Perfect.
I crossed the boardwalk, the wind slicing at my jacket. The admin building rose just ahead—gray concrete, tinted windows, the kind of architecture designed by someone deeply committed to misery.
The spotter didn’t follow.
Not yet.
Good. One problem at a time.
“Opening the stairwell,” I murmured.
“Copy,” Alphabet said.
I tugged the door. It gave.
Empty.
I slipped inside and let it close behind me, the sound swallowed by concrete walls and humming fluorescent lights.
Showtime.
And if the spotter had friends? If this place wasn’t as ordinary as it pretended to be?
Then this was the moment everything cracked open.
The stairwell smelled like dust and rusted metal—the kind of place janitors avoided and security forgot existed. Perfect. I took the steps two at a time, listening for footsteps above or below. Nothing. Just the thrum of HVAC and the distant bellow of cargo haulers outside.
Alphabet guided me soft in my ear. “Top of the stairs. Door opens into the west end of the control room. Two workstations, one break table. No heat signatures on the thermal ping from twenty seconds ago.”
“Copy.”
Thermal ping, my ass—he was probably using a hacked port building blueprint from 2004 and vibes.

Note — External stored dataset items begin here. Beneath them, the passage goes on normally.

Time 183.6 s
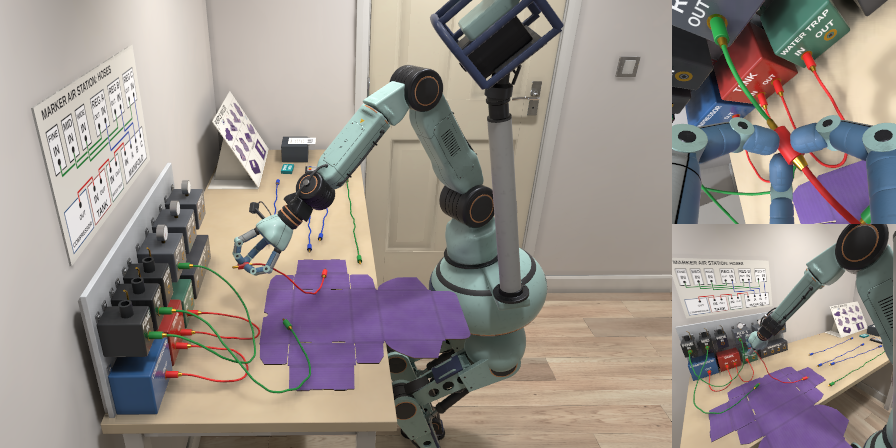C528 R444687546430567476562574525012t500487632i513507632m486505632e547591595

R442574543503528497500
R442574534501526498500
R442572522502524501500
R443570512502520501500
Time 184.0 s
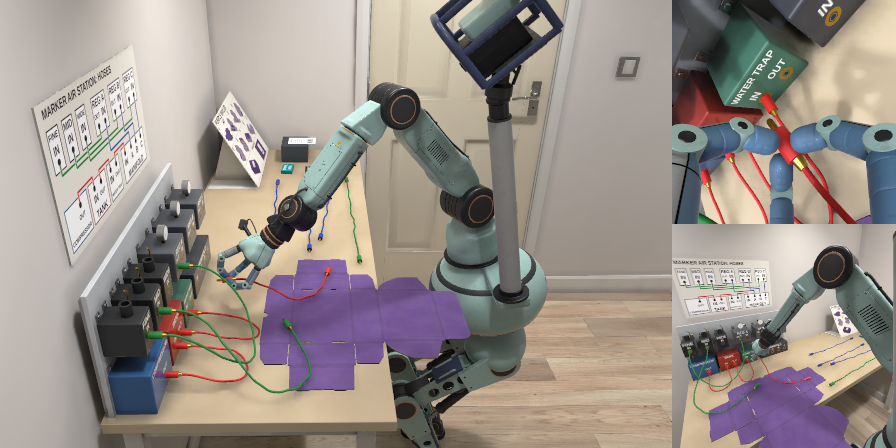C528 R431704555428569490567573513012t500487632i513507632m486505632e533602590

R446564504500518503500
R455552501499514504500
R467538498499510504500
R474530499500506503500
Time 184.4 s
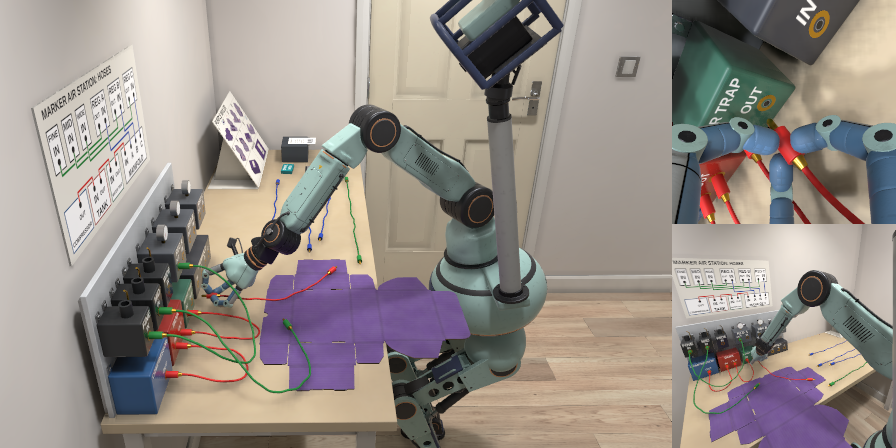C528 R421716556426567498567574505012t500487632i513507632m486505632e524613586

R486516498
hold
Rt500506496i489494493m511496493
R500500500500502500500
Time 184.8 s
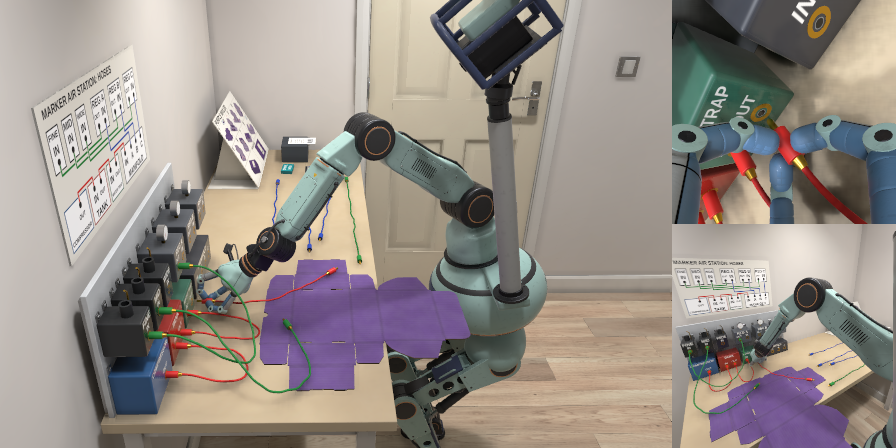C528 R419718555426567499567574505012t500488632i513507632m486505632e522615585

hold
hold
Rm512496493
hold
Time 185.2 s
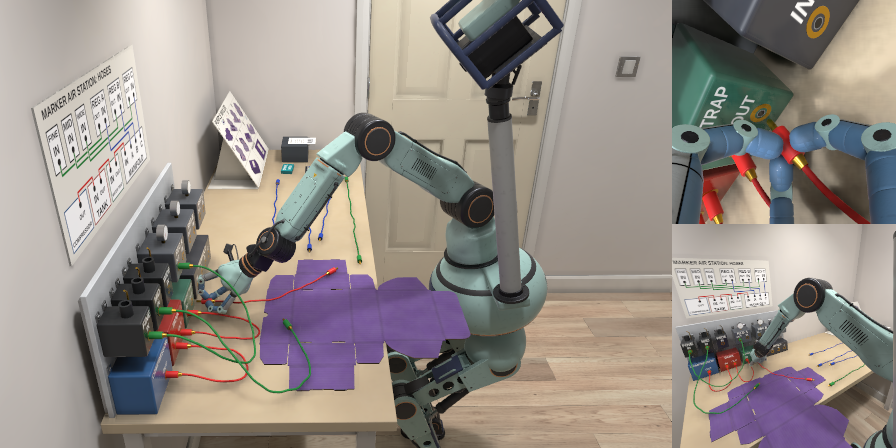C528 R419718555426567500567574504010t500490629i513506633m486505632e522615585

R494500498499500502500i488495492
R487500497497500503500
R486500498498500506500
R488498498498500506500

But Alphabet’s vibes were usually terrifyingly accurate.
At the top landing, I cracked the metal door open an inch.
Voices.
Two of them.
Close.
My pulse ticked once, not out of fear—just calibrating.
Alphabet hissed, “That’s new. Hold.”
The voices came clearer through the crack. One male. One female. Both bored. Both complaining about the morning cold and whose turn it was to refill the sugar packets.
Civilian port workers. Not cartel. Not security.
I could work with bored.
I pushed the door open like a man who absolutely belonged there.
The woman glanced up from her coffee. The man was elbow-deep in a vending machine, trying to shake loose a stuck bag of chips. Neither looked alarmed. Good.
“Oh—hey,” the woman said. “Can we help you?”
I plastered on my best sheepish grin. “Uh… yeah. I’m supposed to drop off disks from the visitor center. Some… PR thing.” I patted my camera bag. “They told me someone up here handles the media archive?”